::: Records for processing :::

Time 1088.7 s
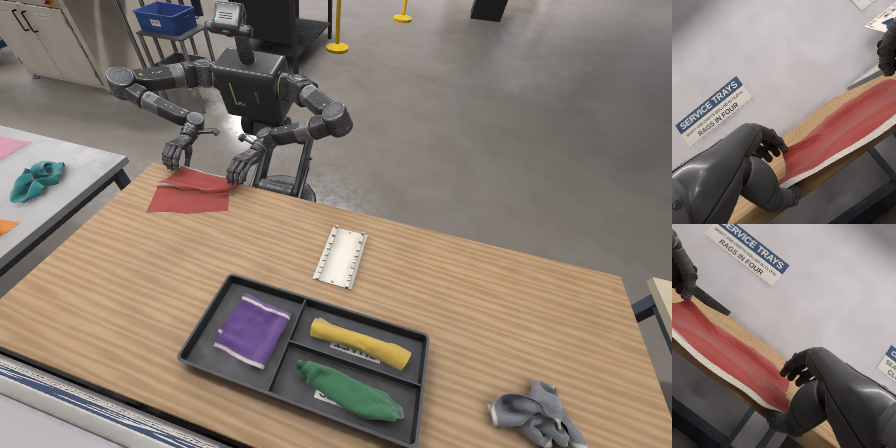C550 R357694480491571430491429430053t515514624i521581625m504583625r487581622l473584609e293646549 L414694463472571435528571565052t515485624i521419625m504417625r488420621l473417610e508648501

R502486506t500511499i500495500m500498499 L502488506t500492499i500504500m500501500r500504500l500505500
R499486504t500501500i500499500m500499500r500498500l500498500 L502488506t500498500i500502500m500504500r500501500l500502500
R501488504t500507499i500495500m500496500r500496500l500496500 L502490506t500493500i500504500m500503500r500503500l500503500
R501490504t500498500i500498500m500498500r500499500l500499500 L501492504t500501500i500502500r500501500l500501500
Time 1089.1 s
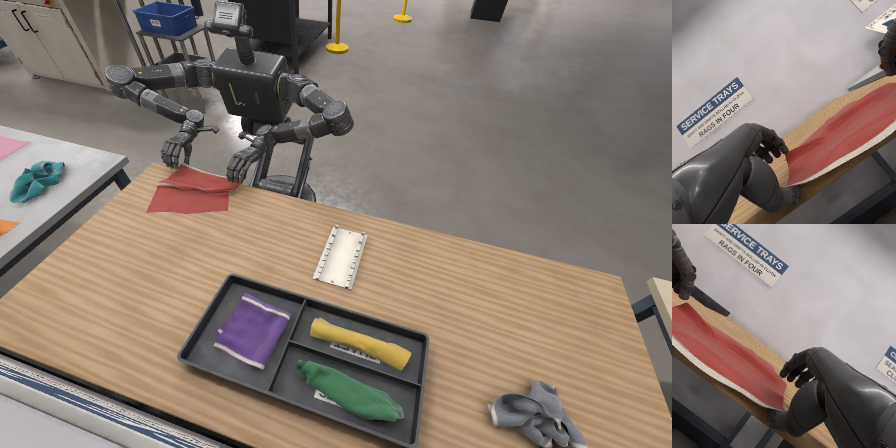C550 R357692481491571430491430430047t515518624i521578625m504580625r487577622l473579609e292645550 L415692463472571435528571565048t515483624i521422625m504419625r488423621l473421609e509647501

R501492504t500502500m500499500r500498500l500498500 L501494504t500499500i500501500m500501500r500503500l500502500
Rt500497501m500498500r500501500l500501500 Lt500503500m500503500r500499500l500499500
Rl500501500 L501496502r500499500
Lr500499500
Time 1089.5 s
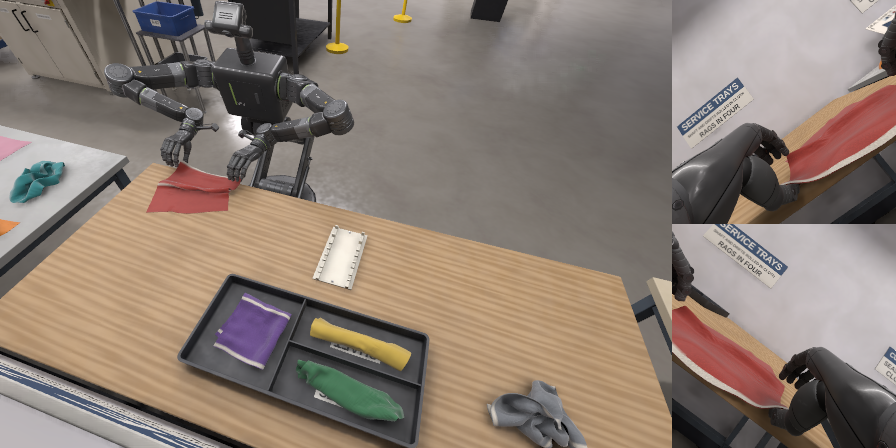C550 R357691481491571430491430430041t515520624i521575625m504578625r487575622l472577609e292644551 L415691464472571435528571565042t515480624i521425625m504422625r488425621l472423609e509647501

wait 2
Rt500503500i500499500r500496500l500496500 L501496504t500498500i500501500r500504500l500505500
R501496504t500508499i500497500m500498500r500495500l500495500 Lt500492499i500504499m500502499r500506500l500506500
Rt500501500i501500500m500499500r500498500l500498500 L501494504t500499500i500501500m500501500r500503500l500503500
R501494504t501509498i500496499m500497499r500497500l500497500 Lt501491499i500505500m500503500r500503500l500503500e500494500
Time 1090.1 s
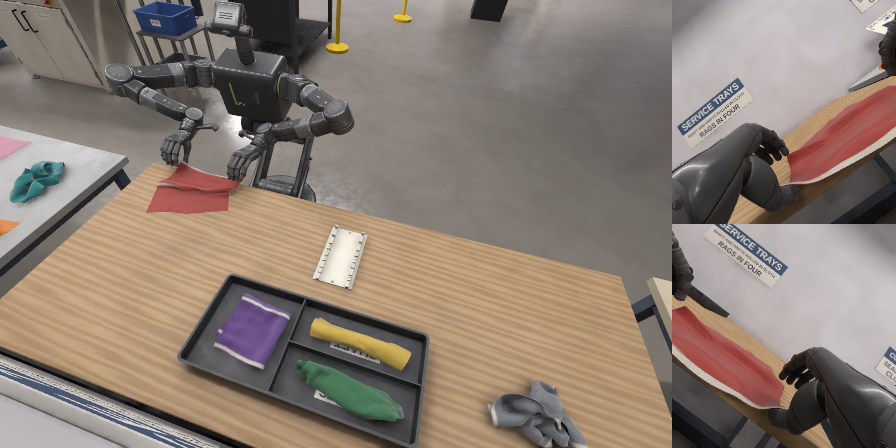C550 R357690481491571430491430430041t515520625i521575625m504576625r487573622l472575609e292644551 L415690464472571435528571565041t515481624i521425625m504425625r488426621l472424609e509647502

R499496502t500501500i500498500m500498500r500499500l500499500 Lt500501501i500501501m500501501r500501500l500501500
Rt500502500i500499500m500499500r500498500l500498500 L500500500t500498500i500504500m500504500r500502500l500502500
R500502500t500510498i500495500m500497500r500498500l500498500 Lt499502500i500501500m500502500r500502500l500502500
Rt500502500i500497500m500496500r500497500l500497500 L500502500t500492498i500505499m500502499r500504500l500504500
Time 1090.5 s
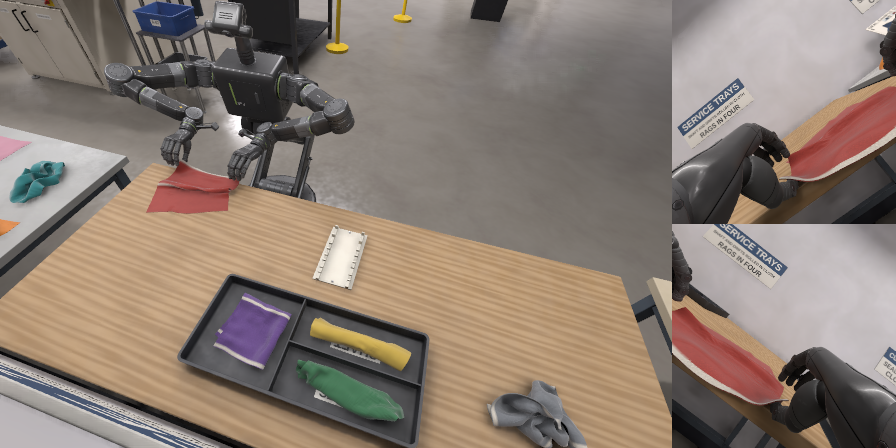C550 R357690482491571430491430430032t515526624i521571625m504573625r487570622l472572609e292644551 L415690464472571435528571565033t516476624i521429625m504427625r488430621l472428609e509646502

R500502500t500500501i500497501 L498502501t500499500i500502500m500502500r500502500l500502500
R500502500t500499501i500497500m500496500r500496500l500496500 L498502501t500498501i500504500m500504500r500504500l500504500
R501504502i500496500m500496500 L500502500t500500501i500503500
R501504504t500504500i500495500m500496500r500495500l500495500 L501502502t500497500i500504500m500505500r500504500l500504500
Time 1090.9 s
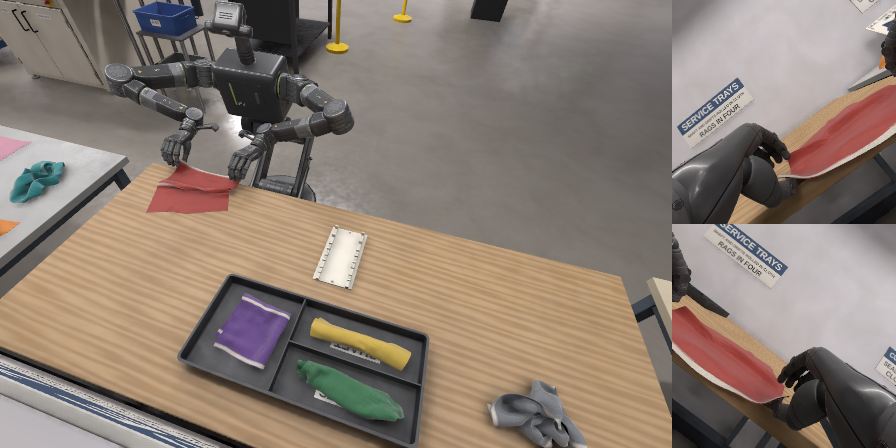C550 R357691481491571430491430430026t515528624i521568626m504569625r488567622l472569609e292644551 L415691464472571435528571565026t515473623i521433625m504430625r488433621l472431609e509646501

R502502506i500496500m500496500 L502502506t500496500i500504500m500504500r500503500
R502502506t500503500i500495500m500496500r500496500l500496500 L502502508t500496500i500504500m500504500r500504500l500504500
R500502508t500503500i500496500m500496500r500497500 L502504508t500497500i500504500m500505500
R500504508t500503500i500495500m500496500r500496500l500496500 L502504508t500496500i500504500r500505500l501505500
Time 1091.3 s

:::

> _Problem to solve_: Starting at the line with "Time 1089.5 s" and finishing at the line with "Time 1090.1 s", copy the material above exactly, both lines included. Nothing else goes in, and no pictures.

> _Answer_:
Time 1089.5 s
C550 R357691481491571430491430430041t515520624i521575625m504578625r487575622l472577609e292644551 L415691464472571435528571565042t515480624i521425625m504422625r488425621l472423609e509647501

wait 2
Rt500503500i500499500r500496500l500496500 L501496504t500498500i500501500r500504500l500505500
R501496504t500508499i500497500m500498500r500495500l500495500 Lt500492499i500504499m500502499r500506500l500506500
Rt500501500i501500500m500499500r500498500l500498500 L501494504t500499500i500501500m500501500r500503500l500503500
R501494504t501509498i500496499m500497499r500497500l500497500 Lt501491499i500505500m500503500r500503500l500503500e500494500
Time 1090.1 s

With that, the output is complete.